Group-Oriented (GRPO) Trainer module for GLLM training.

This module contains classes and utilities for group-based training orchestration within the GLLM training framework.

GRPOTrainer(model_name, datasets_path=None, train_filename=None, validation_filename=None, prompt_filename=None, spreadsheet_id=None, train_sheet=None, validation_sheet=None, prompt_sheet=None, prompt_name=None, reward_functions=None, experiment_id=None, hyperparameters=None, storage_config=None, resume_from_checkpoint=None, topic=None, grpo_ability=None, framework=None, multimodal=None, grpo_column_mapping_config=None, save_processed_dataset=True, output_processed_dir=None, dataset_text_field=None, vllm_sampling_params=None)

Bases: BaseTrainer

A class to orchestrate Group Relative Policy Optimization (GRPO).

This class contains the main logic to orchestrate Group Relative Policy Optimization (GRPO) along with supporting functionality for creating and managing the Group Relative Policy Optimization (GRPO) process.

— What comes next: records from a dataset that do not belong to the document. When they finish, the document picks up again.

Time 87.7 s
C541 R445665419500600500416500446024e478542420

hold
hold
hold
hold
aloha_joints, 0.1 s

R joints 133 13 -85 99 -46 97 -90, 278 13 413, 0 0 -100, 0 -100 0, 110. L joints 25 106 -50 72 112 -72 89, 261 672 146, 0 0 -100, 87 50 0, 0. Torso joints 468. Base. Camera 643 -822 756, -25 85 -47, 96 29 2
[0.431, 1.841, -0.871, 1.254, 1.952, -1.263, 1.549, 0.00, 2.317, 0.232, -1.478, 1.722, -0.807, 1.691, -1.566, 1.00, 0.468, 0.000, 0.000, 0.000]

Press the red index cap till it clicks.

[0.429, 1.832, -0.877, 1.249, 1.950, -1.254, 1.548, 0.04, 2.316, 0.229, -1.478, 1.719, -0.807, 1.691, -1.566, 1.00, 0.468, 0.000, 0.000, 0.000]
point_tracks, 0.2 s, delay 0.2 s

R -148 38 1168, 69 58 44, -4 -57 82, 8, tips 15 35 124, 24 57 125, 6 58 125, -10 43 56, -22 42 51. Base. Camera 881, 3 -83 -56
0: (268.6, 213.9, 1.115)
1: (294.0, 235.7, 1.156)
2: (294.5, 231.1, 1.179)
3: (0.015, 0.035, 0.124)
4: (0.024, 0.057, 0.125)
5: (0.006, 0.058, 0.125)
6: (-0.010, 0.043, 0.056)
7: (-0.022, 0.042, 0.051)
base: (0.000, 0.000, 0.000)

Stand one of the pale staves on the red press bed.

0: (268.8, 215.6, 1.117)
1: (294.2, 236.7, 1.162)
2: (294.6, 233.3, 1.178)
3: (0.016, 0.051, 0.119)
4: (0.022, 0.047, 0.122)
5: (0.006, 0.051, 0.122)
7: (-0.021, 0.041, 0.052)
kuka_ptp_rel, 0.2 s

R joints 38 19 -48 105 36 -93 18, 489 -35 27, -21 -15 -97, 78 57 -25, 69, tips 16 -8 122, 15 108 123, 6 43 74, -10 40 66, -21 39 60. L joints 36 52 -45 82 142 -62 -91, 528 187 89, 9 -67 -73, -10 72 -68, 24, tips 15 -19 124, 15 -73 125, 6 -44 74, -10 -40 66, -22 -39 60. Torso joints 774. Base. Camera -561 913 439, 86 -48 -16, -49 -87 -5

Initialize the GRPOTrainer.

Parameters:

Name Type Description Default
model_name str

Name of the model to use for training.

required
datasets_path str | None

Path to the datasets directory. Defaults to None.

None
train_filename str | None

Filename for training data. Defaults to None.

None
validation_filename str | None

Filename for validation data. Defaults to None.

None
prompt_filename str | None

Filename for prompt data. Defaults to None.

None
spreadsheet_id str | None

Google Sheets spreadsheet ID. Defaults to None.

None
train_sheet str | None

Name of the training sheet. Defaults to None.

None
validation_sheet str | None

Name of the validation sheet. Defaults to None.

None
prompt_sheet str | None

Name of the prompt sheet. Defaults to None.

None
prompt_name str | None

Name of the prompt template. Defaults to None.

None
reward_functions list[Callable[[list[Any], Any], list[float]]] | None

Reward functions configuration. Defaults to None.

None
experiment_id str | None

Unique identifier for the experiment. Defaults to None.

None
hyperparameters FinetunedHyperparameters | None

Hyperparameters configuration. Defaults to None.

None
storage_config StorageConfig | None

Storage configuration. Defaults to None.

None
resume_from_checkpoint bool | None

Whether to resume from checkpoint. Defaults to None.

None
topic str | None

Topic of the experiment. Defaults to None.

None
grpo_ability str | None

GRPO ability configuration. Defaults to None.

None
framework str | None

Fine-tuning framework to use. Defaults to None.

None
multimodal bool | None

Whether the model is multimodal. Defaults to None.

None
grpo_column_mapping_config GRPOColumnMappingConfig | None

Column mapping configuration. Defaults to None.

None
save_processed_dataset bool

Whether to save processed dataset. Defaults to True.

True
output_processed_dir str | None

Output directory for processed dataset. Defaults to None.

None
dataset_text_field str | None

Text field name in dataset. Defaults to None.

None
vllm_sampling_params VllmSamplingParamsConfig | None

VLLM sampling parameters. Defaults to None.

None

save_existing_model(model_path)

Save an existing model.

Parameters:

Name Type Description Default
model_path str

Path to the model directory.

required

save_model(results=None, model_path=None)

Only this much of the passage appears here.